When the Josselins came back from their honeymoon and were settled in Southampton Row many people of all kinds called on the newly married pair; invitations came pouring in, and they went very much into the world. They were considered the handsomest couple in London that year, and became quite the fashion, and were asked everywhere, and made much of, and raved about, and had a glorious time till the following season, when somebody else became the fashion, and they had grown tired of being lionized themselves, and discovered they were people of no social importance whatever, as Leah had long perceived; and it did them good.
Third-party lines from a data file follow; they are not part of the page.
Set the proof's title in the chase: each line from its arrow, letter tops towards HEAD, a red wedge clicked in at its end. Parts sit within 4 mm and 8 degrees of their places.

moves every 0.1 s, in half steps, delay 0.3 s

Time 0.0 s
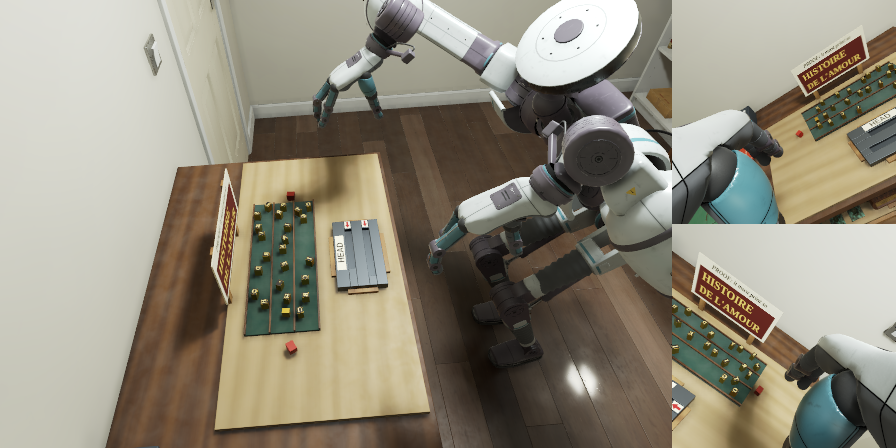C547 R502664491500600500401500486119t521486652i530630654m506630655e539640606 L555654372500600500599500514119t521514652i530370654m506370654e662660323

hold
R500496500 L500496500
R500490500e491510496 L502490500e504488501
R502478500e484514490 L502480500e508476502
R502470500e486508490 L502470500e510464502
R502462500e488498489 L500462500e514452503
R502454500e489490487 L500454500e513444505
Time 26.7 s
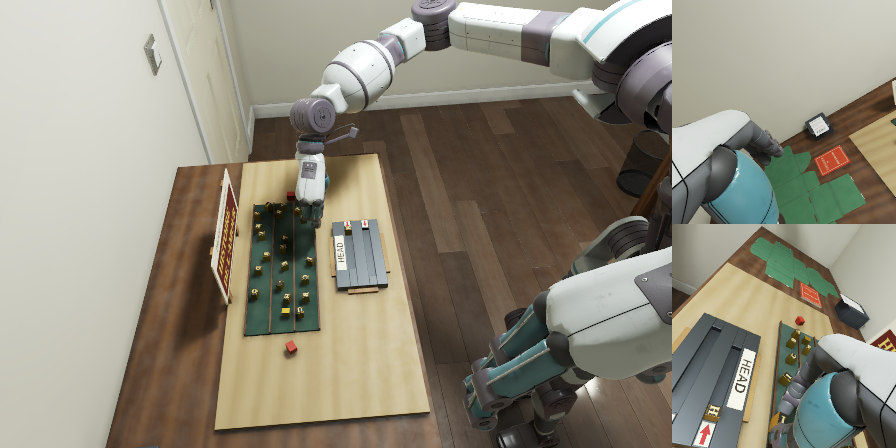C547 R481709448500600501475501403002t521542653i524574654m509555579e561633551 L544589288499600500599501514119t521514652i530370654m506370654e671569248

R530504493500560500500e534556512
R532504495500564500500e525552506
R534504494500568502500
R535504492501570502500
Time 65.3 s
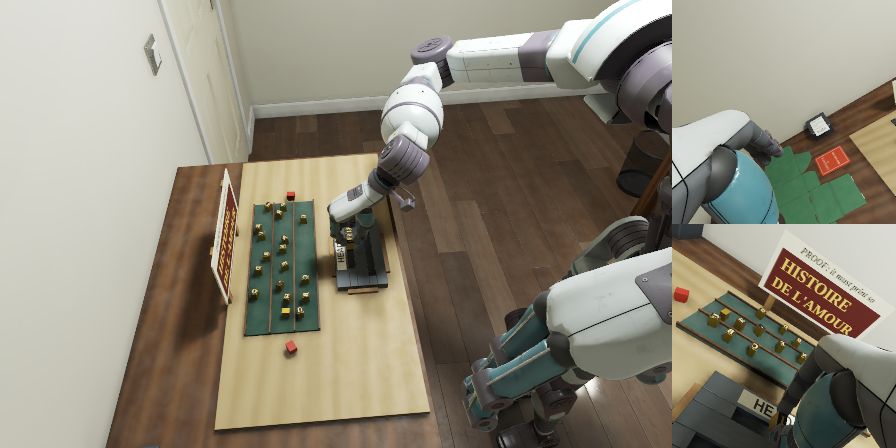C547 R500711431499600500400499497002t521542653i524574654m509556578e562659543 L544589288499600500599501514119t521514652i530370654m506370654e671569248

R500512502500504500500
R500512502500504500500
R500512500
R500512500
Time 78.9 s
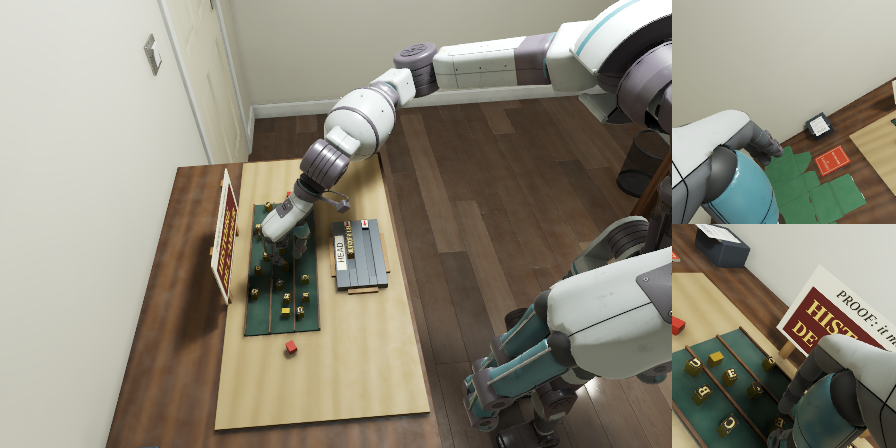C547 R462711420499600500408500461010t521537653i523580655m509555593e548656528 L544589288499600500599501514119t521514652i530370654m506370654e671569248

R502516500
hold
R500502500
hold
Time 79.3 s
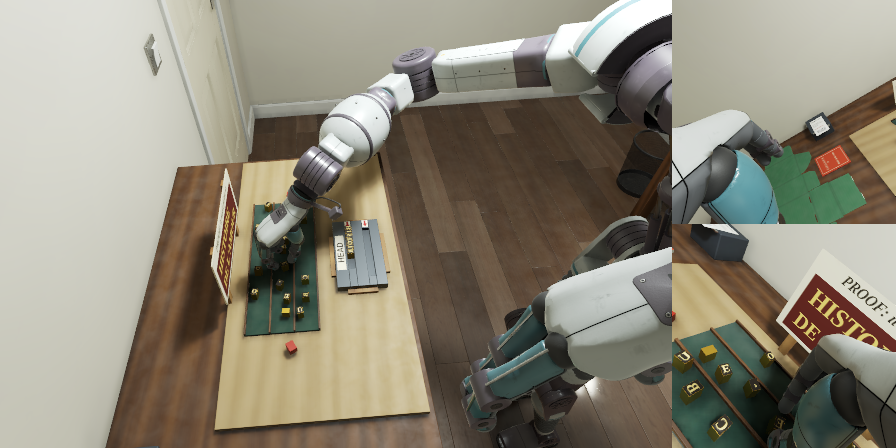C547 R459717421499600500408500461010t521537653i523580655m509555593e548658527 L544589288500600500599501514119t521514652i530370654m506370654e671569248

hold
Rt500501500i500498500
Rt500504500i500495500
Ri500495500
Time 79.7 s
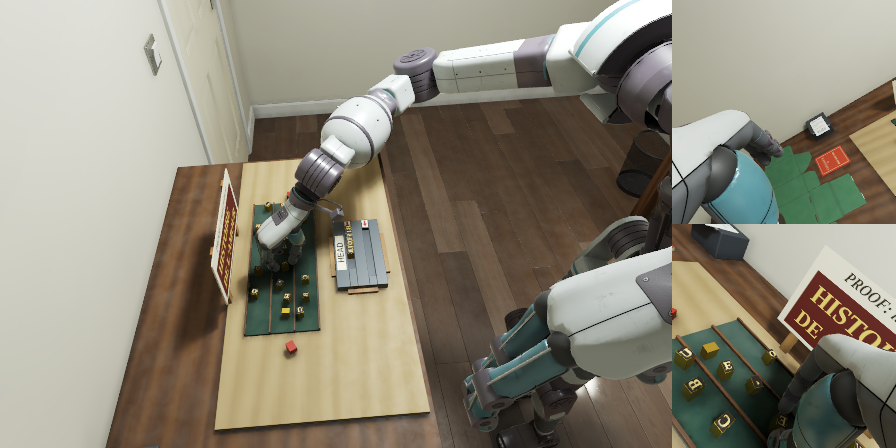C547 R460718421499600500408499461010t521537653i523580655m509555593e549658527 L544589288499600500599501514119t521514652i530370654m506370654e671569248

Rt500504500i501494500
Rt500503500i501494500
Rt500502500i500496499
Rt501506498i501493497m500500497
Barty was in his element. The admiration his wife excited filled him with delight; it was a kind of reflected glory, that pleased him more than any glory he could possibly achieve for himself.
I doubt if Leah was quite so happy. The grand people, the famous people, the clever, worldly people she met made her very shy at first, as may be easily imagined.
She was rather embarrassed by the attentions many smart men paid her as to a very pretty woman, and not always pleased or edified. Her deep sense of humor was often tickled by this new position in which she found herself, and which she put down entirely to the fact that she was Barty's wife.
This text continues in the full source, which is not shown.